6.1 Definição de ação afirmativa

A expressão ação afirmativa (affirmative actions) apareceu pela primeira vez nos Estados Unidos, através da Executive Order (Decreto Executivo) 10.925, de março de 1961, dois meses após o Presidente John F. Kennedy ter assumido a presidência.288 Com a medida, objetivava-se o combate à discriminação em cargos públicos e em empresas fornecedoras do governo, porém, acabou por tornar-se uma definição de amplo alcance e, desde a década de 1960, tem recebido os mais diversos conceitos.

Assim, a ação afirmativa recebe diferentes denominações: discriminação positiva, medidas compensatórias, medidas afirmativas, medidas reparatórias, ação positiva, equal oportunity policies. No entanto, todas essas designações têm a mesma essência, o mesmo sentido, embora conceitos diferentes.
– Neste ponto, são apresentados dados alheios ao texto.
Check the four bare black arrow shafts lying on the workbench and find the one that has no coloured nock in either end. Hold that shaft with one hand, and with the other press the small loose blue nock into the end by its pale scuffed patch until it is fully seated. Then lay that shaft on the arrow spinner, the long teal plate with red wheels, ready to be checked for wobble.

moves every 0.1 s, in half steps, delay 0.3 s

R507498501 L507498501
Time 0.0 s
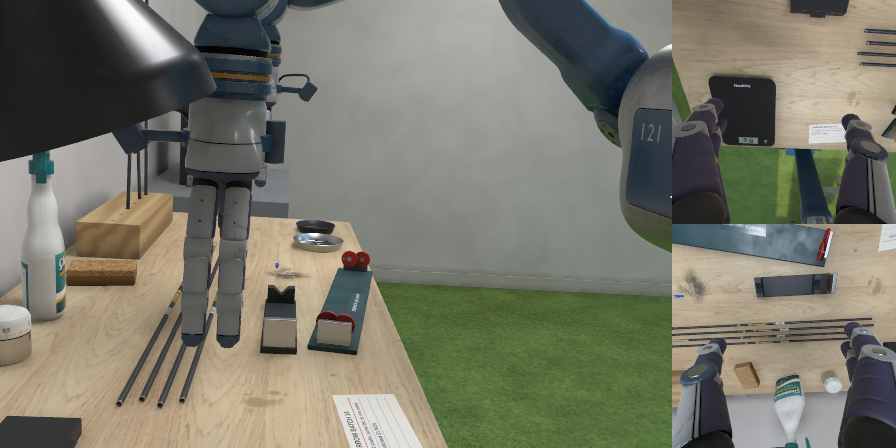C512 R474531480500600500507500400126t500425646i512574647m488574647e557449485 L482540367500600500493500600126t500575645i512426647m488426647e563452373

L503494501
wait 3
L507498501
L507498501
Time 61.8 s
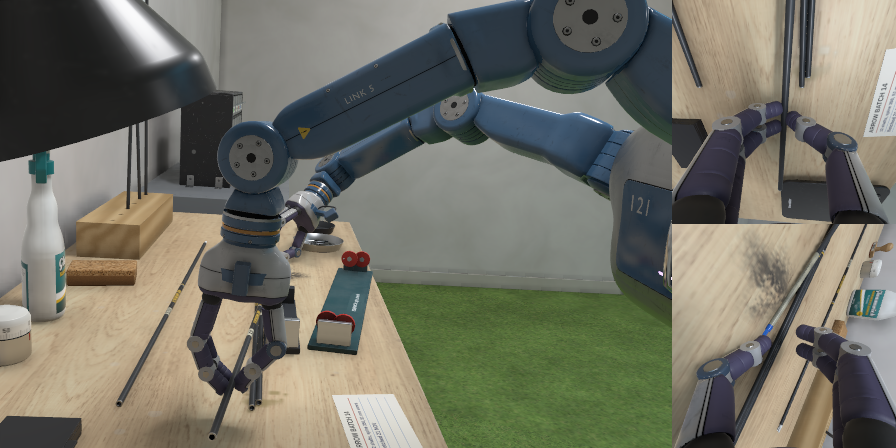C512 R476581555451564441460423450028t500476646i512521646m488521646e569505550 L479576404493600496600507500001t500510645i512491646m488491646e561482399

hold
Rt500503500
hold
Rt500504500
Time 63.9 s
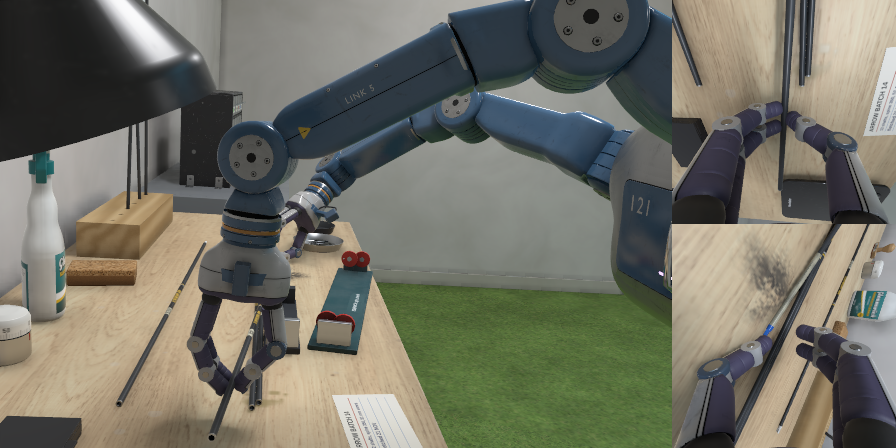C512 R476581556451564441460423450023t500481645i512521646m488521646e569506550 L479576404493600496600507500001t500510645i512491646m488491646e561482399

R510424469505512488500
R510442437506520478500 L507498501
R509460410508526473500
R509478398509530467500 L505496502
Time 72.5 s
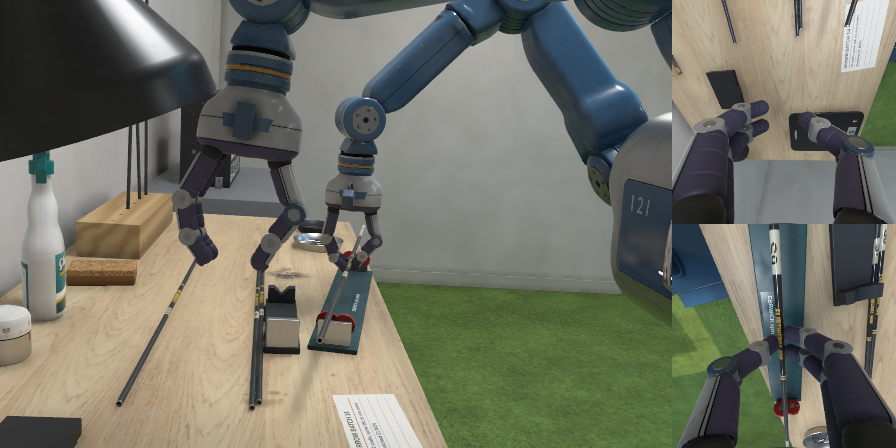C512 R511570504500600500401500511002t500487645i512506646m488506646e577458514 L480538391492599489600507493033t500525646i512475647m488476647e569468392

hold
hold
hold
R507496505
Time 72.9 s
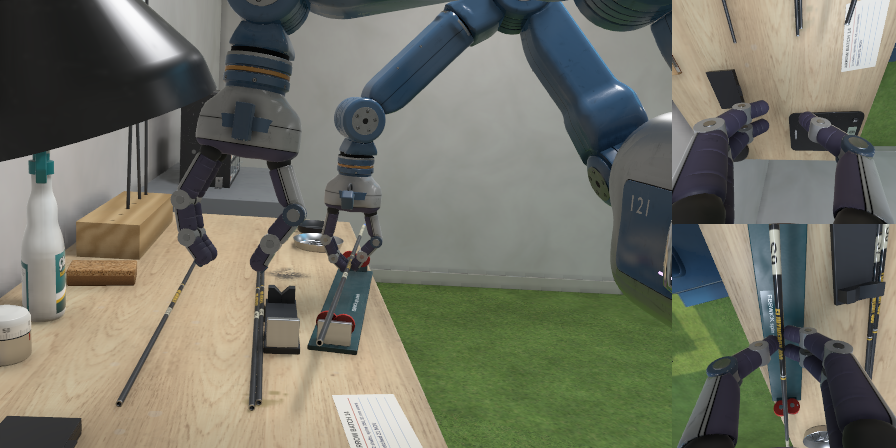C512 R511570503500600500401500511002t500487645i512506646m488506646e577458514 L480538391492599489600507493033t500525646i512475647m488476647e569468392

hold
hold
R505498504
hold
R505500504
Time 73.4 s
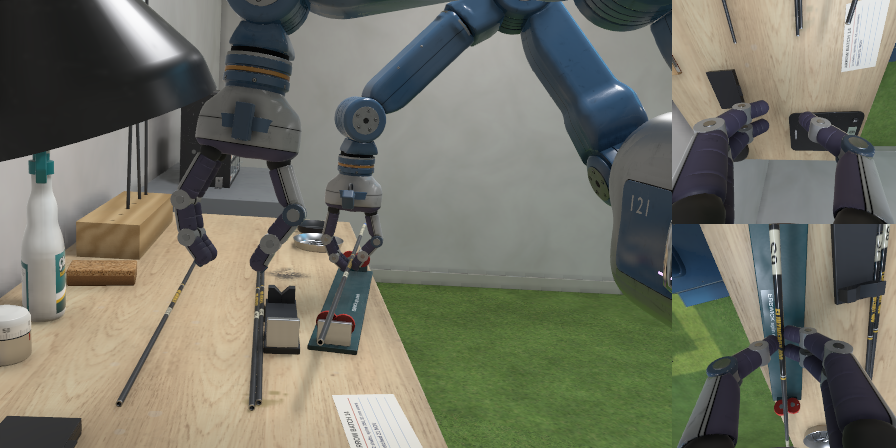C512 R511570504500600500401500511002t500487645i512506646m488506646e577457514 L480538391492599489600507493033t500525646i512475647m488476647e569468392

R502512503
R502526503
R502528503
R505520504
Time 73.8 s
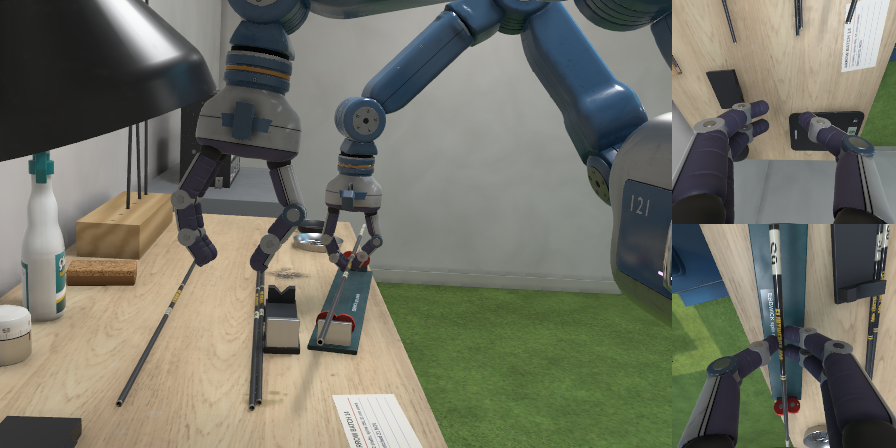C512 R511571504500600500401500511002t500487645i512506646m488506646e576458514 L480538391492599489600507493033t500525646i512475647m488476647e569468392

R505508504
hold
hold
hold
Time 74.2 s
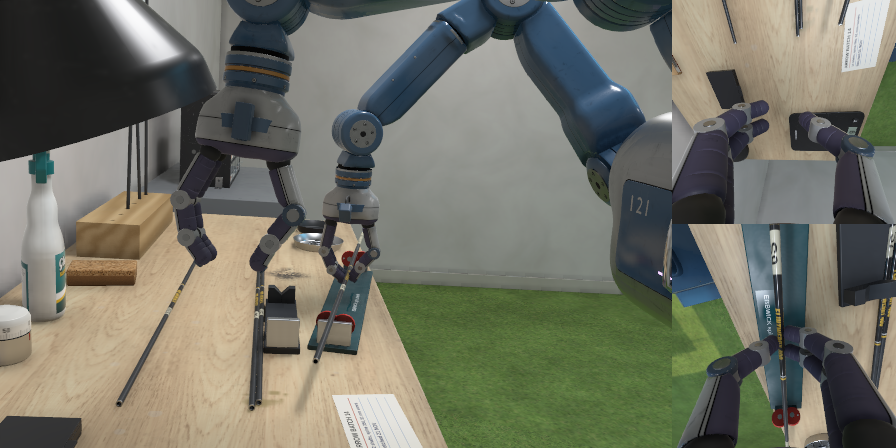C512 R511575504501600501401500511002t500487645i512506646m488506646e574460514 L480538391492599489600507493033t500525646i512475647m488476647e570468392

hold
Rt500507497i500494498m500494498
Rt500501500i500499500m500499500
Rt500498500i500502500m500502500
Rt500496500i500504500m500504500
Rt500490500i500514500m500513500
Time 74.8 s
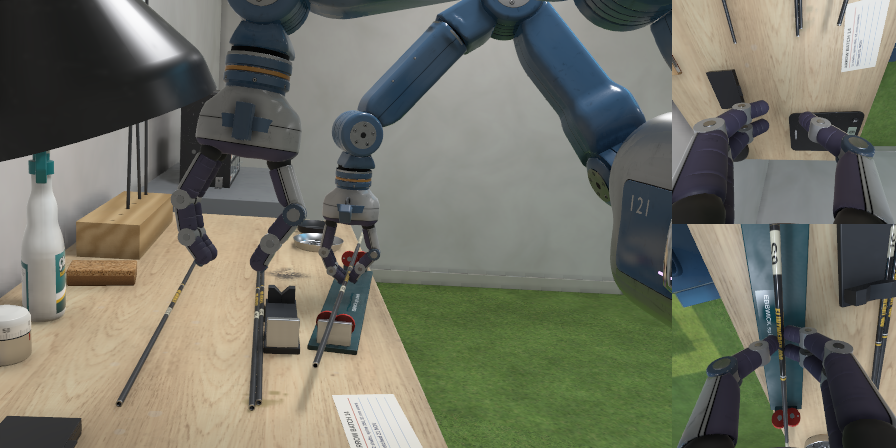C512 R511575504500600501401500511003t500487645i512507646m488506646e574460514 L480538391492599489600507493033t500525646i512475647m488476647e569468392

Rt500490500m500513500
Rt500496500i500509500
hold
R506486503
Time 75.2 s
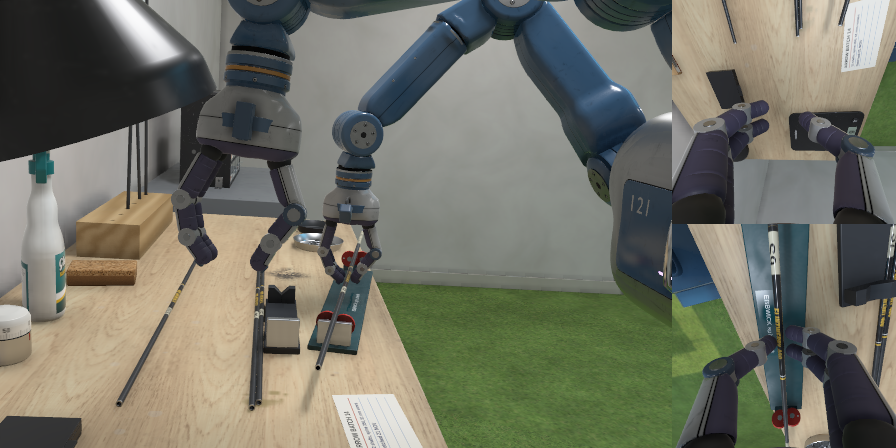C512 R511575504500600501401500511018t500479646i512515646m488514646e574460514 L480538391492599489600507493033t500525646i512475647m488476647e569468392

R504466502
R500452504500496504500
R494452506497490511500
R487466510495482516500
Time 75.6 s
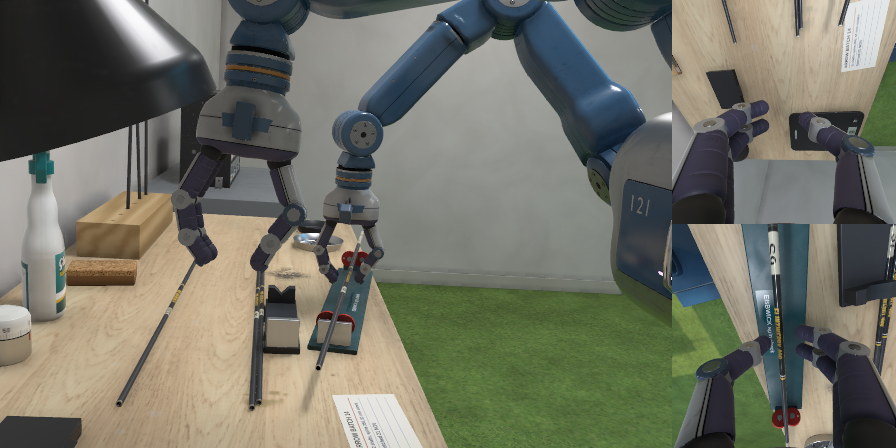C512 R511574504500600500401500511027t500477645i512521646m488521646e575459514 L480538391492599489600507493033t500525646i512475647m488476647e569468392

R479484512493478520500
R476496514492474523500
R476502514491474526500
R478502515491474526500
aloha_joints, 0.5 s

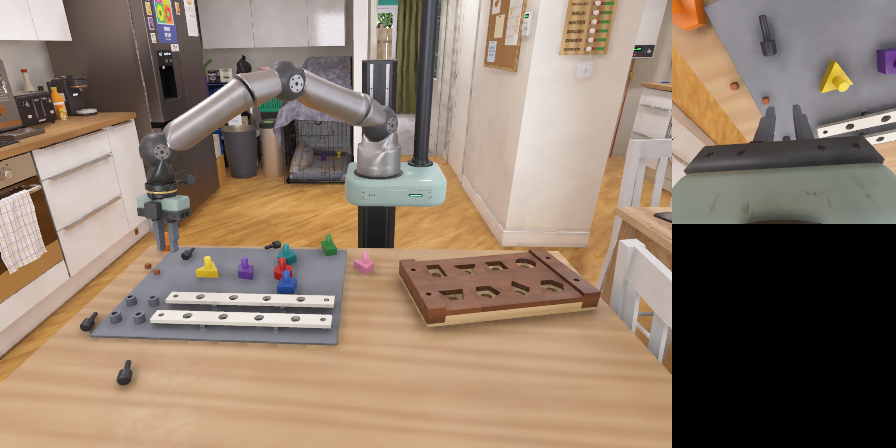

No Brasil, o conceito com maior aceitabilidade é oriundo do estudo aprofundado realizado pelo Ministro do Supremo Tribunal Federal, Joaquim Barbosa Gomes.289 Essa definição tornou-se referência em diversos estudos e ensaios acadêmicos sobre o assunto. De acordo com o Ministro Joaquim Barbosa Gomes, as ações afirmativas podem ser entendidas como:

[...] um conjunto de políticas públicas e privadas de caráter compulsório, facultativo ou voluntário, concebidas com vistas ao combate à discriminação racial, de gênero e de origem nacional, bem como para corrigir os efeitos presentes da discriminação praticada no passado, tendo por objetivo a concretização do ideal da efetiva igualdade de acesso a bens fundamentais como a educação e o emprego.

O referido conceito tem a qualidade de ser, ao mesmo tempo, claro e abrangente. Frisa que a tal medida pode ser tanto compulsória (em determinadas hipóteses, por força de lei) como facultativa; de origem pública, ou privada.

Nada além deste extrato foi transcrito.